Understanding a particular algorithm that computes $\sum\limits_{i=1}^n\lfloor\frac ni\rfloor$ with complexity less than $O(n)$

Question

Is there a better way to get the summation of $$\sum\limits_{i=1}^n\left\lfloor\frac ni\right\rfloor$$ I would like to know a way that is better than the complexity of $O(n)$ ... because there seems to be a pattern in the way all the floor values decrease .

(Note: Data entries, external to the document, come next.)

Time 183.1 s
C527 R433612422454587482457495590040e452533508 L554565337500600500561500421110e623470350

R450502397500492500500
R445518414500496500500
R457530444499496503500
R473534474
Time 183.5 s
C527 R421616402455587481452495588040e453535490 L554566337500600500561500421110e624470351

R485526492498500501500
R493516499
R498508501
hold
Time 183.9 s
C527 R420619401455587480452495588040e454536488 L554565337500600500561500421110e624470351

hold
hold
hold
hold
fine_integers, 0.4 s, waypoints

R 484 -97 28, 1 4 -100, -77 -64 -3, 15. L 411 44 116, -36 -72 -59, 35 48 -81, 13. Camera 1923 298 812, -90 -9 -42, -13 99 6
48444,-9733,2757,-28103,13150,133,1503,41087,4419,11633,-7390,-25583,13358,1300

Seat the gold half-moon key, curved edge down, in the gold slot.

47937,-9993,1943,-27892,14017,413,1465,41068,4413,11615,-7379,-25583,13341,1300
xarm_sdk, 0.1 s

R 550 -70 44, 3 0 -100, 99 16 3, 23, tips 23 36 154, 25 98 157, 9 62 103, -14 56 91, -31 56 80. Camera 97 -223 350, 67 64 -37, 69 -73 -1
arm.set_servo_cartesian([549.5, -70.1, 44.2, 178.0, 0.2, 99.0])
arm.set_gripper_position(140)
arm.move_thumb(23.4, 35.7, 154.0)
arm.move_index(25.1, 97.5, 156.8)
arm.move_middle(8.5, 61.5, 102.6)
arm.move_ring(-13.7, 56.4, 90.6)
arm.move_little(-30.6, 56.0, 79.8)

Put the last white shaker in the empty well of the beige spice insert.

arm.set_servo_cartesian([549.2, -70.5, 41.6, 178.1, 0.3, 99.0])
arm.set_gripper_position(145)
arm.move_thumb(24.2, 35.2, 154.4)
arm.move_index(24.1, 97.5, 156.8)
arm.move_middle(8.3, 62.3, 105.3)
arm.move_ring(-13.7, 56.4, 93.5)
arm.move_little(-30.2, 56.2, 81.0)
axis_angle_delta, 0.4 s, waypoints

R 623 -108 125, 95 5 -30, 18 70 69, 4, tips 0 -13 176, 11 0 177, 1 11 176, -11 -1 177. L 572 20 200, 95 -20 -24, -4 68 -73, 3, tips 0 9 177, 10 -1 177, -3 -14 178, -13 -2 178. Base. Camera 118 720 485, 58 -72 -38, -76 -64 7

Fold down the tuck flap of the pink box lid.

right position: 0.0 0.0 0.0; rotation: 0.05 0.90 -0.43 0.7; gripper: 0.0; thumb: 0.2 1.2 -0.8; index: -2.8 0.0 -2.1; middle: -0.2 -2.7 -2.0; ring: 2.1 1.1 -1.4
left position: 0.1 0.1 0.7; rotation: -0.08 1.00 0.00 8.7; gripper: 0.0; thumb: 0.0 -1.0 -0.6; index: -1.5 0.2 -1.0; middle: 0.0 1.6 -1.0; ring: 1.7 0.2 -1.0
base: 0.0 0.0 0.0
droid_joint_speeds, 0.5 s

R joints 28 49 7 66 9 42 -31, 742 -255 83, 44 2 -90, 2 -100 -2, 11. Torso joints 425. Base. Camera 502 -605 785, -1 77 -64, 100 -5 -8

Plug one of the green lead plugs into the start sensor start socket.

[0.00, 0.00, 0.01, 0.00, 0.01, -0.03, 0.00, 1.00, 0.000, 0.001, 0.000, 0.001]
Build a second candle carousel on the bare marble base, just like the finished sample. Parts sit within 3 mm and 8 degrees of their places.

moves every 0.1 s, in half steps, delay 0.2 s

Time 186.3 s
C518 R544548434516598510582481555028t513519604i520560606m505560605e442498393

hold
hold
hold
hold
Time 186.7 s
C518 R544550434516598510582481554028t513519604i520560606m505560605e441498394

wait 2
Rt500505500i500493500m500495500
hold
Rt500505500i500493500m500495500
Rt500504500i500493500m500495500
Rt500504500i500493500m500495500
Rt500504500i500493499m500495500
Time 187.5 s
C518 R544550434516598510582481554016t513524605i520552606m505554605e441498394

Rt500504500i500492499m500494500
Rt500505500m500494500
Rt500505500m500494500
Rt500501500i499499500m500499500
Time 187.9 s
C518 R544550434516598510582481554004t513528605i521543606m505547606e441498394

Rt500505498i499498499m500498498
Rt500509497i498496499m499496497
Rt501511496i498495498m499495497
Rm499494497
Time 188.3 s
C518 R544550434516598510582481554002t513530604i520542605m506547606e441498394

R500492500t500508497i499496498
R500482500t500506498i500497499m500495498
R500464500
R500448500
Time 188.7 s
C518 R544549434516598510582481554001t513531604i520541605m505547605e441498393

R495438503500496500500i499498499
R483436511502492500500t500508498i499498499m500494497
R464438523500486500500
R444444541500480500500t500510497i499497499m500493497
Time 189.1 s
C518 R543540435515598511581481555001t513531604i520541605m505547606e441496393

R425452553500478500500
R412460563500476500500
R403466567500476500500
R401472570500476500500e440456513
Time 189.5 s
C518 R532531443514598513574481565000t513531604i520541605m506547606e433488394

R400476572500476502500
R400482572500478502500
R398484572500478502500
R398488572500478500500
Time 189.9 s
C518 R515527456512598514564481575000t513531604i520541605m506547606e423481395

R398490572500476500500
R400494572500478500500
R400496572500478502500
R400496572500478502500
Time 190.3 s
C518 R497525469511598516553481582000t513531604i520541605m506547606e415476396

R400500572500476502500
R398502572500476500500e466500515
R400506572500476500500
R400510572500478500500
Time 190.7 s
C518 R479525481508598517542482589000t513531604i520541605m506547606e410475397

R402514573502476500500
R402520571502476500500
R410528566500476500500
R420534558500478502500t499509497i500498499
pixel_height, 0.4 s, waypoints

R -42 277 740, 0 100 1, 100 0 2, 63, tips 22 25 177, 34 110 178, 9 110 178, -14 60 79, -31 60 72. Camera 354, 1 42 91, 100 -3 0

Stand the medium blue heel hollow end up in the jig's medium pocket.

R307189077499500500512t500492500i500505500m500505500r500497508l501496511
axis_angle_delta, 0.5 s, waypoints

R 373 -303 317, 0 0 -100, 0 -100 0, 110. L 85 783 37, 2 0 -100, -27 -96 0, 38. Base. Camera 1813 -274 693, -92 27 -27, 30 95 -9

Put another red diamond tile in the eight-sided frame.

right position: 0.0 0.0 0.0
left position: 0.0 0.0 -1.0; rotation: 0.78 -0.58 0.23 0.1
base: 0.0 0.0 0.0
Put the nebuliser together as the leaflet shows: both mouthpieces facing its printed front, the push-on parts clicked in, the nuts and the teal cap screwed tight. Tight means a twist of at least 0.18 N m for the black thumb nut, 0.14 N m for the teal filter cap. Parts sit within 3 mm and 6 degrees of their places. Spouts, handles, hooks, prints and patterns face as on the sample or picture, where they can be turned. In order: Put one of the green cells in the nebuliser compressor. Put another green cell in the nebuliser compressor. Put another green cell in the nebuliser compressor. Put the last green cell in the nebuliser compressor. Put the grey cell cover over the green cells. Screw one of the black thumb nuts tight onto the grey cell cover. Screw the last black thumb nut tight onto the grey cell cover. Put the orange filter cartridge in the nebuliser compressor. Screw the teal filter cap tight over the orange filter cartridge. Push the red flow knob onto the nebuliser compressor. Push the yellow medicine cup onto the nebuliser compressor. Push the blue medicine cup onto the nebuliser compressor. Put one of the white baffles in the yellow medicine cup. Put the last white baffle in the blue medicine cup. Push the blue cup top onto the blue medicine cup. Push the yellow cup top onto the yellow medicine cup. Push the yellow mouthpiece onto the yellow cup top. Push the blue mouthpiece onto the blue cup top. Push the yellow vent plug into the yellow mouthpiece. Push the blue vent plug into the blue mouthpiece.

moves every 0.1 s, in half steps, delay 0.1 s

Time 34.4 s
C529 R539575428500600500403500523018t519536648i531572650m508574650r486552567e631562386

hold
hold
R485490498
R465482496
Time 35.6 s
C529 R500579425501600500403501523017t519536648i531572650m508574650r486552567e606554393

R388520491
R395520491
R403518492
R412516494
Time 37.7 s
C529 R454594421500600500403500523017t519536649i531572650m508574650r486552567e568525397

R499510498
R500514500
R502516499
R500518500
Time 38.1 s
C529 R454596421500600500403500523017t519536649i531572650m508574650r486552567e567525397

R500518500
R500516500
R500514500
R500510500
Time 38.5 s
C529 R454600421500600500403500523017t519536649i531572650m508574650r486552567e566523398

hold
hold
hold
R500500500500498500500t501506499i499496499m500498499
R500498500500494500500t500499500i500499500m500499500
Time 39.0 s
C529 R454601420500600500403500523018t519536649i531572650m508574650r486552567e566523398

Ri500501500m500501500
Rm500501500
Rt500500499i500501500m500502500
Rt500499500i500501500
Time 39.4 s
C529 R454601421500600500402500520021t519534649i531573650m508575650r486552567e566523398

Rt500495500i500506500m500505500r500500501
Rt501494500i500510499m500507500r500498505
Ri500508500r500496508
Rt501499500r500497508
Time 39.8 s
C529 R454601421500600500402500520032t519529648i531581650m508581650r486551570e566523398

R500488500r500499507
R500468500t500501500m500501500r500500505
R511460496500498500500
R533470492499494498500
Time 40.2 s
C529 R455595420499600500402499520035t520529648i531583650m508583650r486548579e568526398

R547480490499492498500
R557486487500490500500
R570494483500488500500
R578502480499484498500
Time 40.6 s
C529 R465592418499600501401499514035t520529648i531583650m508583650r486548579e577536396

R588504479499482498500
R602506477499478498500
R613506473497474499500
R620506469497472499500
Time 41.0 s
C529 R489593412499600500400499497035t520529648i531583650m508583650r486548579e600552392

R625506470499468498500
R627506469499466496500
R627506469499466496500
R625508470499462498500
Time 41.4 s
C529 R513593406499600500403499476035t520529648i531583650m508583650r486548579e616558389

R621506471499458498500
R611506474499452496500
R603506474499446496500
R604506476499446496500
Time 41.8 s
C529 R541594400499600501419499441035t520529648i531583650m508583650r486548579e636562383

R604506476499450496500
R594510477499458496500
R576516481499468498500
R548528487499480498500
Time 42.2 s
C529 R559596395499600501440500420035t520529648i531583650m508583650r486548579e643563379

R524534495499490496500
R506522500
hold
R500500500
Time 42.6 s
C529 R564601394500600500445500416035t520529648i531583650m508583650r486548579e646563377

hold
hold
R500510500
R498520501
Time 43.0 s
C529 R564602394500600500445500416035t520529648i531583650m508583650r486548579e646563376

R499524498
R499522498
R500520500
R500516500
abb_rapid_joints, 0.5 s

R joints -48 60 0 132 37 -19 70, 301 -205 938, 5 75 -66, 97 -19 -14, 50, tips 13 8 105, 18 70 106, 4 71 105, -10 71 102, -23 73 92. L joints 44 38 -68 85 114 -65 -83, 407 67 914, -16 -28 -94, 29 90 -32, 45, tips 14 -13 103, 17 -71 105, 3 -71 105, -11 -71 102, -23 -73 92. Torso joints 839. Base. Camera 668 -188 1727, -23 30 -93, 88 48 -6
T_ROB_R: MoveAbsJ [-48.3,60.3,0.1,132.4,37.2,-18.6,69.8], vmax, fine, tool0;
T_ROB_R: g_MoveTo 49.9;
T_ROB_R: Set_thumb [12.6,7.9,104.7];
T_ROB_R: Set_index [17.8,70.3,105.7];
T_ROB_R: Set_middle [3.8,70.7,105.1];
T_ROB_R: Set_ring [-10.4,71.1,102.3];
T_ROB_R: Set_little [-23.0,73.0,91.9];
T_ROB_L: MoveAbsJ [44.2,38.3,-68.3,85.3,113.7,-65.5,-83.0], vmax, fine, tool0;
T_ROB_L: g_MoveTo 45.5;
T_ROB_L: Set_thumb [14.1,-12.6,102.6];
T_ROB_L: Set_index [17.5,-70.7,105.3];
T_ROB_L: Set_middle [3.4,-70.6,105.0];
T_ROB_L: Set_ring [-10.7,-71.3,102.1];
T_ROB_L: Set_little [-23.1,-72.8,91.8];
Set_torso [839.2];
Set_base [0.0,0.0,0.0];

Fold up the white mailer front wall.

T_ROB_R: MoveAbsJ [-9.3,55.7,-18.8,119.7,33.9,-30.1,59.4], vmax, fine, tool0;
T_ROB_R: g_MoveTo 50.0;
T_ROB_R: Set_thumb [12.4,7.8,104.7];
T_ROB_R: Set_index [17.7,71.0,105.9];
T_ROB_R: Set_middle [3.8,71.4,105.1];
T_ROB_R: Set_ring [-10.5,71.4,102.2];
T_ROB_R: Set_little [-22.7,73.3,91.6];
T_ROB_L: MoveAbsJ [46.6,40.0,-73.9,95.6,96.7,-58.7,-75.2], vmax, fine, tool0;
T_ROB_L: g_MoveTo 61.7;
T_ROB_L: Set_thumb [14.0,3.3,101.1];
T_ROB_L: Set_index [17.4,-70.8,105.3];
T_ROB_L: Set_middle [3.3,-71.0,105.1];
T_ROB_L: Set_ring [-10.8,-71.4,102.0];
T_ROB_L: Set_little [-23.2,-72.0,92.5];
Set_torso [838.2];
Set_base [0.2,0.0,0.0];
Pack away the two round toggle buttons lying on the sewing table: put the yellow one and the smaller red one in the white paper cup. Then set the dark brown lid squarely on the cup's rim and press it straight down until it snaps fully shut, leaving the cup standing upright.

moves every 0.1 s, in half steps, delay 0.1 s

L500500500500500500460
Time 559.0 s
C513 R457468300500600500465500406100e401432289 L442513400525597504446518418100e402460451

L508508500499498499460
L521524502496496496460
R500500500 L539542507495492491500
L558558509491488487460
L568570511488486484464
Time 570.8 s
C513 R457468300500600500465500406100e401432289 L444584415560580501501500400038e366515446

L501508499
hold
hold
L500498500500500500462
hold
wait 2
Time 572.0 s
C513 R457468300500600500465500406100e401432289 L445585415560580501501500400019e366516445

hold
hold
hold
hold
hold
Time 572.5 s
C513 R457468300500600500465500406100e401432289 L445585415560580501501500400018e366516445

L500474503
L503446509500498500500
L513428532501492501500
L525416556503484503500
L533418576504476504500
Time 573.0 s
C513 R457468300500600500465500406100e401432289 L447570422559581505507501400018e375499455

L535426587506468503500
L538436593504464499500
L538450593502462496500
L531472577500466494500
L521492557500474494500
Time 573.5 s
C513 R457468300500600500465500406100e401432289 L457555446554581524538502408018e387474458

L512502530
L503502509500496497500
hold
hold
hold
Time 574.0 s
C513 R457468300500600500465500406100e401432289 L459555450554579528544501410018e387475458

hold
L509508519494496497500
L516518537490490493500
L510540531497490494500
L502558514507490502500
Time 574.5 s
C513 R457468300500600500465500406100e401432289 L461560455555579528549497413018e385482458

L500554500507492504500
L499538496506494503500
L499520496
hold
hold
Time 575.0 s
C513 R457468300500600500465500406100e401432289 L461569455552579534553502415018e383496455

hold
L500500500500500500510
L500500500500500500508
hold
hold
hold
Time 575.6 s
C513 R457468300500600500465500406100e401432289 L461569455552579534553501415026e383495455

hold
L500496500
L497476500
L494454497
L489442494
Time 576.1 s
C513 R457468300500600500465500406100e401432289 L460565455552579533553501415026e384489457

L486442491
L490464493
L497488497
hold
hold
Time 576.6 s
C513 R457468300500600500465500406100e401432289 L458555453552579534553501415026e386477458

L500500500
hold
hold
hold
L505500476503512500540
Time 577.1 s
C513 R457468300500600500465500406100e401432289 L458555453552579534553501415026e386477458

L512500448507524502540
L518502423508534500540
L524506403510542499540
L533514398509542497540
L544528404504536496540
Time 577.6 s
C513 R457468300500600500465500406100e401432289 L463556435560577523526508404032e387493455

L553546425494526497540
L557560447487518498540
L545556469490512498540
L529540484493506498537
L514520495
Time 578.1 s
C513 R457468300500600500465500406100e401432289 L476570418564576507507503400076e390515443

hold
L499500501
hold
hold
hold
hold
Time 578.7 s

This is a code that does it in less than O(n) complexity but I am unable to prove it why it works

        long long N;
        cin >> N;
        long long K = 1, mn = N, mx, sum = 0;;
        while (mn > 0)
        {
            K = N / mn;
            mx = N / K;
            mn = N / (K + 1);           
            sum += (mx - mn)*K;
        }

Answer 1

Here is my attempt to explain the idea behind the code snippet. We group equal terms in the sum: $$\sum_{i=1}^{n}\lfloor n/i\rfloor=\sum_{k=1}^{n}ka_k,$$ where $a_k$ is the number of integers $i$ such that $\lfloor n/i\rfloor=k$. Quoting my answer, we have $$\left\lfloor\frac{n}{i}\right\rfloor=k\quad\text{if and only if}\quad\left\lfloor\frac{n}{k+1}\right\rfloor<i\leqslant\left\lfloor\frac{n}{k}\right\rfloor.$$ This means that, starting with $k=1$, we have $a_k=\lfloor n/k\rfloor-\lfloor n/(k+1)\rfloor$, and the next value of $k$, such that $\color{red}{a_k\neq 0}$, is equal to $\lfloor n/i\rfloor$ at $i=\lfloor n/(k+1)\rfloor$. This is exactly what the code does exploit: for each $k$, it computes $a_k$, accumulates the sum of $ka_k$, and computes the next "useful" $k$ until there's none.